TEL AVIV, Israel, Jan. 19, 2016 (GLOBE NEWSWIRE) -- Elbit Imaging Ltd. (NASDAQ:EMITF) (the “Company”) announced today that it received a written notification from the Listing Qualifications Department of The NASDAQ Stock Market LLC advising the Company that it is no longer in compliance with the NASDAQ Listing Rules because the closing bid price for the Company's ordinary shares was below the minimum $1.00 per share for a period of 30 consecutive business days. NASDAQ Listing Rule 5450(a)(1) requires the Company to maintain a minimum bid price of $1 per share. The notification letter states that in accordance with the NASDAQ Listing Rules the Company will be afforded 180 calendar days to regain compliance. In order to regain compliance, the closing bid price for the Company's ordinary shares must be a least $1.00 per share for a minimum of ten consecutive business days. The compliance period expires on July 12, 2016.

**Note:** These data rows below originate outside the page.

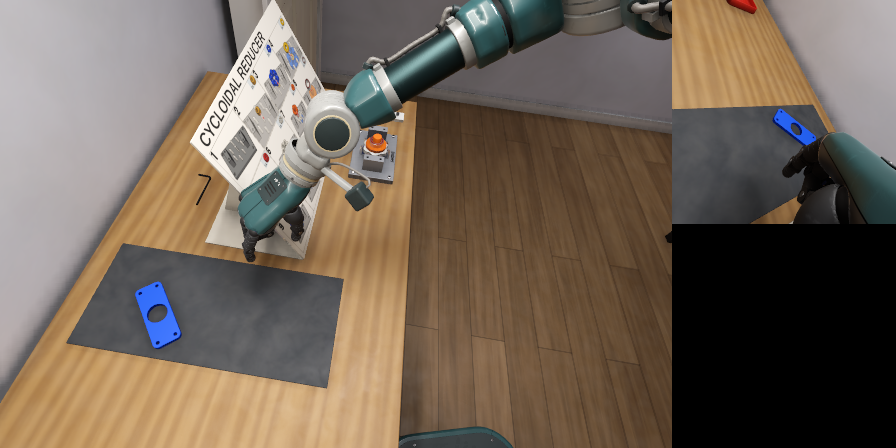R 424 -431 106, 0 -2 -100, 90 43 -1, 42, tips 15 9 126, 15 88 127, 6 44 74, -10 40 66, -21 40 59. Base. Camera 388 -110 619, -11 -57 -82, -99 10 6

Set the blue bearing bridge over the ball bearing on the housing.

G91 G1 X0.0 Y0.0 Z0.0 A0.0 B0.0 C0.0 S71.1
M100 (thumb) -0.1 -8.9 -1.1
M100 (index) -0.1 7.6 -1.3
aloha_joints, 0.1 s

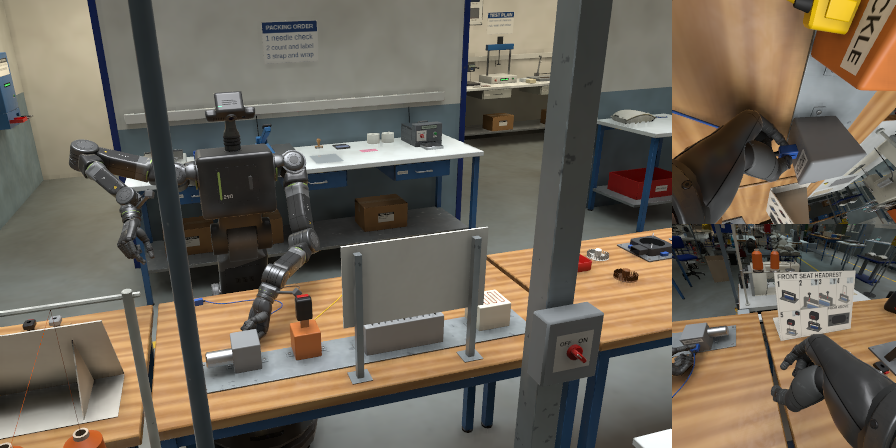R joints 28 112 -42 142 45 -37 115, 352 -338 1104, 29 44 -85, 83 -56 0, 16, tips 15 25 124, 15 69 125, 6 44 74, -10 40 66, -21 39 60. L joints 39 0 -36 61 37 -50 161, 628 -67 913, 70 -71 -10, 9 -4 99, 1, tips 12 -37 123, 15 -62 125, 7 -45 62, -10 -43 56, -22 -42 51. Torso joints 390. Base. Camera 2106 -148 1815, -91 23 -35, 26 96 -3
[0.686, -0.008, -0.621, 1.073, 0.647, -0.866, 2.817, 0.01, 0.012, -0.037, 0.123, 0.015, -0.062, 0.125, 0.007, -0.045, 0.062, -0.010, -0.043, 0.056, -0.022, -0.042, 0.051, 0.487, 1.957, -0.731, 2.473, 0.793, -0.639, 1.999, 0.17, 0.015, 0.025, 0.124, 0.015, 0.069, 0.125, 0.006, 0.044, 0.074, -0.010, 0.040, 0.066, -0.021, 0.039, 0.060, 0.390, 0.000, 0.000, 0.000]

The Company intends to monitor the bid price for its ordinary shares between the date hereof and July 12, 2016 and will consider all available options to resolve the deficiency and regain compliance with the minimum bid price requirement. If necessary, the Company may effect a reverse stock split to regain compliance. In the event that the bid price non-compliance is not cured by the end of the applicable compliance period, the Company's ordinary shares may be subject to delisting.
About Elbit Imaging Ltd.
Elbit Imaging Ltd. operates in the following principal fields of business: (i) Commercial centers - initiation, construction, and sale of commercial centers and other mixed-use property projects, predominantly in the retail sector, located in Central and Eastern Europe. In certain circumstances and depending on market conditions, the Group operates and manages commercial centers prior to their sale. (ii) Hotels - hotels operation and management. (iii) Medical industries and devices - (a) research and development, production and marketing of magnetic resonance imaging guided focused ultrasound treatment equipment, and (b) development of stem cell population expansion technologies and stem cell therapy products for transplantation and regenerative medicine. (iv) Residential projects - initiation, construction and sale of residential units or plots designated for residential located primarily in India.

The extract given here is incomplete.